Quand au second secteur, celui des infrastructures et des Transports,  ce sont des entreprises comme l’ONCF (2,9 MMDH), Casa Transport (2,7 MMDH), Autoroutes du Maroc (2 MMDH), la société Nador West Med (2,6 MMDH) ou encore l’ONDA (1,5 MMDH) qui seront à l’œuvre sur le terrain.
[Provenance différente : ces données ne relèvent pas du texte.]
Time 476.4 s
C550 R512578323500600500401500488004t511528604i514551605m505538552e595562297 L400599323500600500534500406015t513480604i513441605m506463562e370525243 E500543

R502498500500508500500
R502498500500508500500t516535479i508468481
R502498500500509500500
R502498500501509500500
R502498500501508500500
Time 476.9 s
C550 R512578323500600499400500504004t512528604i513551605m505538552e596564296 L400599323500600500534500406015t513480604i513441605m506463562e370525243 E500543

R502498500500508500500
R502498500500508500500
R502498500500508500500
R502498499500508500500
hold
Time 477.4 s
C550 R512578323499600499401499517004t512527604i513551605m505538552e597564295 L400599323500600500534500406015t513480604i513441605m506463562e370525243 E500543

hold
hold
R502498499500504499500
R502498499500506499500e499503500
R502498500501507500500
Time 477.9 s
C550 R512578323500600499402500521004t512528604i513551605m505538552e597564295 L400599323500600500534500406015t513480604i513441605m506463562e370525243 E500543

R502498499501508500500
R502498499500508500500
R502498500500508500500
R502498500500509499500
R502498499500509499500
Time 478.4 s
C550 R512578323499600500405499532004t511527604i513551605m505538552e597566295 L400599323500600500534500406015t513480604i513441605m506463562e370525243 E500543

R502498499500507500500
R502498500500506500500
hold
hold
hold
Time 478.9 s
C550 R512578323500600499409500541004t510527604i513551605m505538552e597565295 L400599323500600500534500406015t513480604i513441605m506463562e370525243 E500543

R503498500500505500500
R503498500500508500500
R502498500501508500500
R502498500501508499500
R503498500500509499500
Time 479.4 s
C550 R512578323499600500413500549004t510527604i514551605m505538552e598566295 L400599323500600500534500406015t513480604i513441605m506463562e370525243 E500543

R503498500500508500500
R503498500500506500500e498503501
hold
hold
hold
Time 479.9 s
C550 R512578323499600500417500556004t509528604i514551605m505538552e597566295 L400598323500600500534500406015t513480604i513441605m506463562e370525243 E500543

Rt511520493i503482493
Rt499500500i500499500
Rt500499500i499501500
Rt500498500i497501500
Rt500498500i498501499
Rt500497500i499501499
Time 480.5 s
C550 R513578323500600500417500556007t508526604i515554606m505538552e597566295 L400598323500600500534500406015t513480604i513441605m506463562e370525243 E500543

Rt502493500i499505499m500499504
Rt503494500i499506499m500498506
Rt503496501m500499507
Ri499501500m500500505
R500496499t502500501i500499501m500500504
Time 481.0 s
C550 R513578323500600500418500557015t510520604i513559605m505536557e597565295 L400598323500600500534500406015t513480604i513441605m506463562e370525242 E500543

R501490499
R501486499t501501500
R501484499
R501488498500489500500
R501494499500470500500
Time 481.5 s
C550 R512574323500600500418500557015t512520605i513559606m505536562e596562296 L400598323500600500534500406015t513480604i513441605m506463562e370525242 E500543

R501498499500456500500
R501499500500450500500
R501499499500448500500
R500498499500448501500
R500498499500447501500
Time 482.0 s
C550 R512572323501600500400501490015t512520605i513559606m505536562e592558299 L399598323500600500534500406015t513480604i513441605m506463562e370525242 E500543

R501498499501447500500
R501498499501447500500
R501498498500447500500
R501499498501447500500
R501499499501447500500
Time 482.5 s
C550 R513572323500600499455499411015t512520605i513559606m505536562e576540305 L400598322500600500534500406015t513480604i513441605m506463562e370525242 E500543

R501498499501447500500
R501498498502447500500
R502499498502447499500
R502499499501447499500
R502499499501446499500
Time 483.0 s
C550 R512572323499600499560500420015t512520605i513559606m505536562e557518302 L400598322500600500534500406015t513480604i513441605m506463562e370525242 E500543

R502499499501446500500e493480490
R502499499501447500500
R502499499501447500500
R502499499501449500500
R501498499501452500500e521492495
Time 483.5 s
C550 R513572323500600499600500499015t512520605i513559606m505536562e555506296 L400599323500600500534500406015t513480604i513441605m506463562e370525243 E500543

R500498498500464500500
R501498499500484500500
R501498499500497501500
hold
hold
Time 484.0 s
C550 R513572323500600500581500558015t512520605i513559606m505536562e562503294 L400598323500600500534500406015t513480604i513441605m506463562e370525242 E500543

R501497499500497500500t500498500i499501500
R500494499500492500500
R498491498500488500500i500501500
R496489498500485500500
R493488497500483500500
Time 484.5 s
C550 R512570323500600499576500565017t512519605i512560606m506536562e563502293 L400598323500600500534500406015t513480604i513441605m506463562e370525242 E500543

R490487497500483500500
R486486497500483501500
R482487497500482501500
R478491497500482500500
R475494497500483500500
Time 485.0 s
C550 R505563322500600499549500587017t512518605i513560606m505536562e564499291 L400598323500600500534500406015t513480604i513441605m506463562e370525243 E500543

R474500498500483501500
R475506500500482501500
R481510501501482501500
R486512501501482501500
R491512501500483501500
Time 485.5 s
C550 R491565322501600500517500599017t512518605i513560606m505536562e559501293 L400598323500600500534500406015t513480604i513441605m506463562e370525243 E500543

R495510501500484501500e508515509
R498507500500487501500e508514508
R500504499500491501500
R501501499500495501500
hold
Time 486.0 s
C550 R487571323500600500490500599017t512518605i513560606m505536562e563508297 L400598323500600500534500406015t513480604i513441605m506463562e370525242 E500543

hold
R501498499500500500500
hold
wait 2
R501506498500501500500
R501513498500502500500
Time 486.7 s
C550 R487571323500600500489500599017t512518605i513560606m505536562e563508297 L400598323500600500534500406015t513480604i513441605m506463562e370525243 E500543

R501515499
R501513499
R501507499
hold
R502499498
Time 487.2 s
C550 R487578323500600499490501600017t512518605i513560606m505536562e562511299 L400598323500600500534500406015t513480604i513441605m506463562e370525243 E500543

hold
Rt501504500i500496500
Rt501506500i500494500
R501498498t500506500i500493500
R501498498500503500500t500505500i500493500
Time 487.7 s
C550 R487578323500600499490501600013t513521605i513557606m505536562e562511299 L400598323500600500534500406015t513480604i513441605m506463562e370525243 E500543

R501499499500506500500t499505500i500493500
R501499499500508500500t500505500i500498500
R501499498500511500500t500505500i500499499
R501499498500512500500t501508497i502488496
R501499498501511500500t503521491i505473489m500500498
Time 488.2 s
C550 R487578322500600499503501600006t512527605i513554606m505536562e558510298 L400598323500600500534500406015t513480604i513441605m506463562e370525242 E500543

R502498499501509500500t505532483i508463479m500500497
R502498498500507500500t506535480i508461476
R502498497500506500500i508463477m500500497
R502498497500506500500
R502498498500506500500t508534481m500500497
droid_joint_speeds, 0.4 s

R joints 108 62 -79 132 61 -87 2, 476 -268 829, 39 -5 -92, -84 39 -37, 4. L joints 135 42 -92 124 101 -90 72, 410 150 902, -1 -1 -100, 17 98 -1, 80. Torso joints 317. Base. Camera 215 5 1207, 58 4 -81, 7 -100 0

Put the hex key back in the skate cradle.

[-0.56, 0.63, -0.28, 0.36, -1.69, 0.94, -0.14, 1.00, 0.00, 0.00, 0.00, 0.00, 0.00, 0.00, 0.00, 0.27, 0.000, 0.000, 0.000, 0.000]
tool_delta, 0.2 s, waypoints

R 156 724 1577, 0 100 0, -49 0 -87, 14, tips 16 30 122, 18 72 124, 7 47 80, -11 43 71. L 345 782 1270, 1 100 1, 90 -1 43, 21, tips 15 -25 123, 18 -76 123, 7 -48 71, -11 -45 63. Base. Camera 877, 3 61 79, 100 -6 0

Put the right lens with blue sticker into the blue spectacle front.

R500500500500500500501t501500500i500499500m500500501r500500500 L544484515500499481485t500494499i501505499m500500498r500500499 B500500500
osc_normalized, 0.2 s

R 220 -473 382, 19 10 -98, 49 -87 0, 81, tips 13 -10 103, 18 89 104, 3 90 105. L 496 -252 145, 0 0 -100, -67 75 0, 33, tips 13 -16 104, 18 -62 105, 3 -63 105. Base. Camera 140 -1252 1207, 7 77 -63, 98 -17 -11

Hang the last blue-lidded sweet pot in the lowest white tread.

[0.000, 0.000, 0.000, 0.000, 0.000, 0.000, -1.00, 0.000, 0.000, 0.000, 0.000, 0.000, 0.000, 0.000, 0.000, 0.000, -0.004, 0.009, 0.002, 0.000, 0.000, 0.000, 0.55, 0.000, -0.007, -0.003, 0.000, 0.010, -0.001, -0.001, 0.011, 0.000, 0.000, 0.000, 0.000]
Le secteur de «l’Habitat et de l’aménagement du territoire » vient en troisième position, avec un budget total de 13,4 milliards de dirhams. Un secteur où une entreprise comme Al Omarne investira pas moins de 4,5 milliards de dirhams, suivis des agences de développement social (3,1 MMDH) et de Rabat Aménagement (2,6 MMDH).

Les secteurs « sociaux, de la santé, de l’éducation et la formation » auront droit, à une enveloppe d’investissement de 11,1 milliards de dirhams. Des investissements qui seront réalisés, essentiellement, par les Académies régionales de l’éducation (5,7 MMDH), l’OFPPT (1,8 MMDH) et les Universités (1,7 MMDH). Tandis que les CHU se contenteront d’un budget de 651 millions de dirhams.

Viennent, ensuite, le secteur financier pour 8,4 milliards d’investissements, dont 6,5 milliards seront portés par la CDG ; le secteur de l’agriculture & pêche (4,7 MMDH), le Tourisme & Artisanat (1,2 MMDH).

Le Fonds Hassan II sera doté, quant à lui, d’un budget d’investissement de 2,9 milliards, dont le détails n’a pas été communiqué dans les documents relatifs au PLF.

Mais cet effort de 92 milliards qui sera consenti en 2022 sera exceptionnel, comme le montre bien le PLF, puisque le budget d’investissement des établissements publics baissera dès 2023 à 83,7 milliards pour atteindre 73,9 milliards en 2024.